With Meta’s third-party chats and GSMA’s RCS E2EE update, we will see (almost) full E2EE between different walled gardens. RCS “will be the first large-scale messaging service to support interoperable E2EE between client implementations from different providers.” There is no direct read across to email of course. But it moves the bar.
Gmail is secured with Workspace’s Client Side Encryption (CSE), which keeps an “organization’s data private with end-to-end encryption that Google servers and third parties can’t decrypt, giving [an] organization greater control over access to its data. CSE is especially beneficial for organizations that store sensitive or regulated data, like IP, healthcare records, or financial data,” not person-to-person comms.
And this brings us to the second innovation. AI-based relevancy search. Ten days before Gmail’s quasi E2EE, Google announced “Gmail is rolling out a smarter search feature powered by AI to show you the most relevant results, faster… Search results now factor in elements like recency, most-clicked emails and frequent contacts. With this update, emails you’re looking for are far more likely to be at the top of your search results.”
Using this is in itself a decision for users, given it lets AI loose on your data. On which, Google told me “our priority is respecting our users’ privacy while giving them choice and control over their data. To that end, this particular tool is one of the ‘smart features’ that users can control in their personalization settings.”

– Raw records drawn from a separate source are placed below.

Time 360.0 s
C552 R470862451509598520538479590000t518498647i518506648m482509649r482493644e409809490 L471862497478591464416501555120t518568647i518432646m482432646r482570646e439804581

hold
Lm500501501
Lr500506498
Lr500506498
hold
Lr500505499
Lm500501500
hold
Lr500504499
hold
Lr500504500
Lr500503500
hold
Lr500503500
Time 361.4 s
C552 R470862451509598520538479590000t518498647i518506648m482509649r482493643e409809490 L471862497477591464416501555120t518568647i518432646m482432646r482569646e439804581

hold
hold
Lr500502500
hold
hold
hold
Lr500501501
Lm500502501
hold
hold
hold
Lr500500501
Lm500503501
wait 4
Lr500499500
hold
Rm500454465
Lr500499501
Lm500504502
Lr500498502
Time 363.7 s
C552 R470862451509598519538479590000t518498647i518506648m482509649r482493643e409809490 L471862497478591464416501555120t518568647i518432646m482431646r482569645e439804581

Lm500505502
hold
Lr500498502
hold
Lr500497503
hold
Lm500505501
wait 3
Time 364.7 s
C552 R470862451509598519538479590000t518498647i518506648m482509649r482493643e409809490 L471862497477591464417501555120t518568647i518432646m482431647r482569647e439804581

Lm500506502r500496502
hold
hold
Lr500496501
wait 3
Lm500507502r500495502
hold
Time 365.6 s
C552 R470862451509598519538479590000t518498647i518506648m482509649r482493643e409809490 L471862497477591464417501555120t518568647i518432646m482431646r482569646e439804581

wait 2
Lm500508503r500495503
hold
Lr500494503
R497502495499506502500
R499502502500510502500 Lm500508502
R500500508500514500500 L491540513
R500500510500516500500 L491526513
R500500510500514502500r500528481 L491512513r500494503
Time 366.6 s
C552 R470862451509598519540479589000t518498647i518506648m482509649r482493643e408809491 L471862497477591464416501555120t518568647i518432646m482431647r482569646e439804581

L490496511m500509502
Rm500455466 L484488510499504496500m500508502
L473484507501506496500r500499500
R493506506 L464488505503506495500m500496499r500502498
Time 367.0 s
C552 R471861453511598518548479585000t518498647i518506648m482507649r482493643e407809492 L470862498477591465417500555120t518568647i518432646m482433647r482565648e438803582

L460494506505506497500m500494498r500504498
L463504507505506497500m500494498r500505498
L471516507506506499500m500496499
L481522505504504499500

E2EE and AI search don’t work together, because they’re both wraps around a legacy comms architecture rather than one built for the world we live in today. Google confirmed to me that E2EE messages “are completely excluded” from AI search. “We do not have the key to decrypt, so we literally cannot read the message.”
That’s as it should be, but you can see the problem from a user perspective. Two new headline features don’t work together. Email is a fundamentally insecure platform to which we’re adding AI, and that AI comes with new privacy expectations that email can’t deliver. This is why so much enterprise and personal comms has moved from email to messaging. Cue that rethink and the decision you need to make.
And as you make that decision, whether to opt for privacy and security or AI, you now need to keep in mind the changing threat landscape. Per Cofense’s warning, new “precision-validated phishing” is one such new tactic to watch for. This is designed to frustrate those charged with keeping our inboxes safe from attacks, which is done by studying new techniques, probing at the attack ecosystems themselves, watching how they work and looking for better ways to stop them.
“The real-time validation process introduces multiple challenges for defenders,” Cofense says. “Cybersecurity teams traditionally rely on controlled phishing analysis by submitting fake credentials to observe attacker behavior and infrastructure. With precision-validated phishing, these tactics become ineffective since any unrecognized email is rejected before phishing content is delivered.”
Put simply, when a phishing webpage is clicked on — which would normally come via an email in your Gmail or other inbox, the attack asks for the person’s email address. They can then check this against their database to rule out fake credentials that might imply a security analyst, and then the malicious phishing login is displayed. If the email doesn’t match one that’s expected, the page redirects to something more benign.
“Traditional credential phishing often involves mass email distribution,” Cofense says, “casting a wide net to capture as many victims as possible. In contrast, precision-validated phishing operates selectively, only engaging with email addresses that attackers have verified as active, legitimate, and often high-value.”
When added to the large-scale AI attacks now on the rise, the need for a redesign of the core platforms we use has never been greater.